Autonomic Regulation of the Cardiovascular System: Diseases, Treatments, and Novel Approaches

  • Zixi Jack ChengEmail author
  • Renjun Wang
  • Qing-Hui ChenEmail author
Editorial
  • 491 Downloads

The autonomic nervous system (ANS) integrates the involuntary physiological activities of visceral organs that are vital for survival. In particular, the ANS controls heart rate, blood pressure, breathing, gastrointestinal contraction and secretion, and electrolyte and fluid homeostasis. Many studies have focused on understanding the neural mechanisms of autonomic dysfunction or neuropathy in pathophysiological states including hypertension, heart failure, orthostatic hypotension, stroke, hypoxia, sleep apnea, diabetes, and metabolic disorders. In these diseases and conditions, the function of the ANS is altered, leading to autonomic neuropathy. The effect of autonomic neuropathy ranges from mild to life-threatening. However, the mechanisms of autonomic neuropathy in the pathological states are not well understood and have yet to be elucidated.

For this special issue, the Editor-in-Chief of Neuroscience Bulletin invited Dr. Qing-Hui Chen as a Guest Editor to organize and gather a number of investigators in this field to contribute original research articles that address the underlying neural mechanisms and significance of autonomic dysfunction in the pathogenesis of these diseases and provide potential interventions. Furthermore, the invited review articles contribute to the recent understanding of the mechanisms of autonomic function and dysregulation, which may provide novel approaches and strategies to decipher the complicated autonomic neural network.

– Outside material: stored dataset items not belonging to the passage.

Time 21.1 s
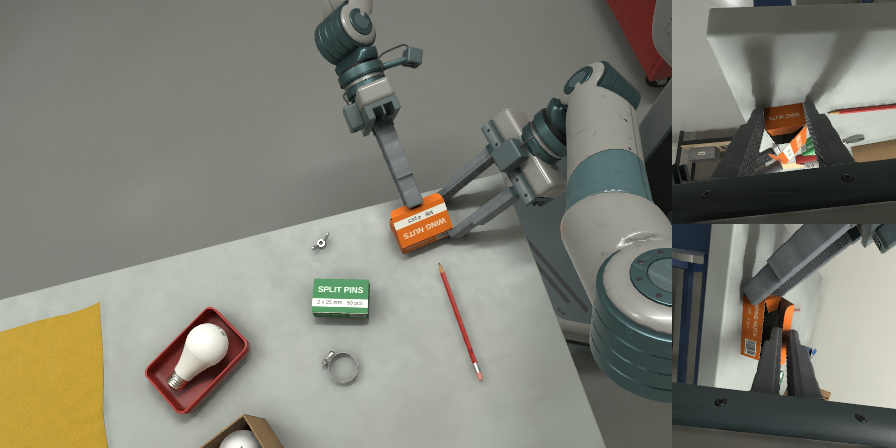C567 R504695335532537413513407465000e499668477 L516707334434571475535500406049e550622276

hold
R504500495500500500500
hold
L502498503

Hypertension is a devastating cardiovascular disease. In this issue, spontaneous hypertension, salt-sensitive hypertension, and obesity-related hypertension are discussed. Sympathetic overactivity is currently considered as an important mechanism for the development of hypertension. The activation of pre-sympathetic neurons in the hypothalamic paraventricular nucleus (PVN) and the rostral ventrolateral medulla (RVLM), the main source of excitatory synaptic input to sympathetic preganglionic neurons in the spinal cord, both contribute to sympathetic overactivity. Li and colleagues review the cellular and molecular mechanisms underlying the hyperactivity of pre-sympathetic neurons in the PVN which may lead to the increase in sympathetic outflow in spontaneously hypertensive rats (SHRs), a model of primary hypertension [1]. Kang and colleagues examine the antioxidative effect of Metformin (MET) in salt-induced hypertension. Their study suggests that central MET administration reduces sympathetic outflow and arterial pressure (AP) by attenuating oxidative stress, inhibiting the renin-angiotensin system, and restoring the balance between excitatory and inhibitory neurotransmitters in the PVN [2]. Furthermore, Kang and colleagues also show that the increased AP and sympathetic nerve activity (SNA) can be suppressed by blockade of endogenous angiotensin (Ang-1–7) in salt-induced hypertension through the modulation of proinflammatory cytokines and oxidative stress [3]. Using the obesity-related hypertensive (OH) rat model, Zhou and colleagues investigate the effects of PVN intermedin (IMD) on the sympathetic activation induced by chronic systemic application of lipopolysaccharide (LPS). Their study indicates that IMD in the PVN attenuates the SNA and hypertension, and decreases the ERK activation in the LPS-induced enhancement of SNA in OH rats. The IMD effect is mediated by adrenomedullin receptors [4]. In the RVLM of SHRs, Wang and colleagues describe the effect of angiotensin-converting enzyme 2 (ACE2) overexpression on cholinergic synaptic transmission and suggest that ACE2 overexpression in the RVLM attenuates the enhanced cholinergic synaptic transmission, sympathoexcitation, and AP [5].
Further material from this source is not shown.